# If dG is a state function, why do reversible and irreversible paths differ?

For a reversible process at constant T,P in a closed system with no non-expansion work dG = 0. For an irreversible process under the same conditions, dG < 0. Since dG is a state function I would expect two process at the same T,P to give the same result just as dS is calculated for reversible processes but can be applied to any process with the same initial and final states. I suspect that I have incorrectly assumed that the states for dG are the same but I'm unsure.

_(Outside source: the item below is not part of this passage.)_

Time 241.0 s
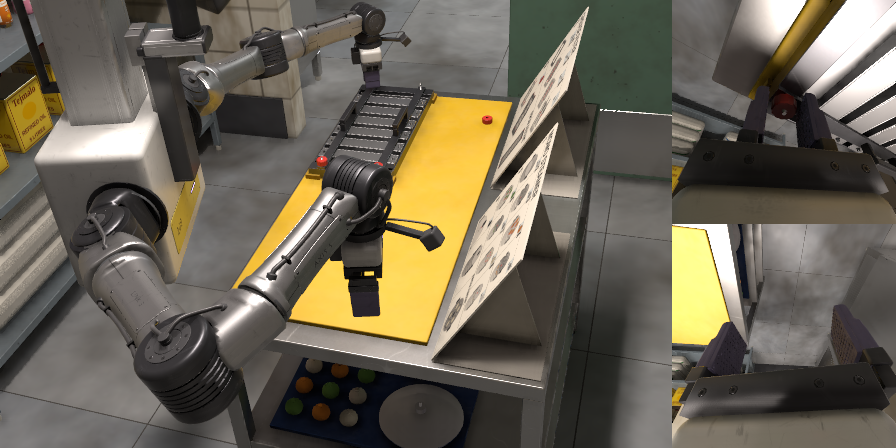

• G is not only a function of T and P, but also a function of chemical composition. Jun 14, 2018 at 19:05
• Right, but in this case I'm assuming single phase pure substances so that n is constant.
– Yuki
Jun 14, 2018 at 19:24
• For the same initial and final states of the system, it has to be the same. If you have a single phase pure substance and the initial and final temperatures and pressure are the same, then $\Delta G$ of the system is zero, irrespective of the path. Of course, the intermediate states can vary, and the changes in the surroundings may be different. Jun 14, 2018 at 19:31
• Can you provide a specific example that we can discuss? Jun 14, 2018 at 19:51
• I think I figured it out. For a constant T,P process heat is dq=dH and is no longer a path function so that dG=0 regardless of whether the process is reversible or irreversible. dG is only <0 if there is a change in another variable such as n1,n2... or if we get rid of the constant P condition.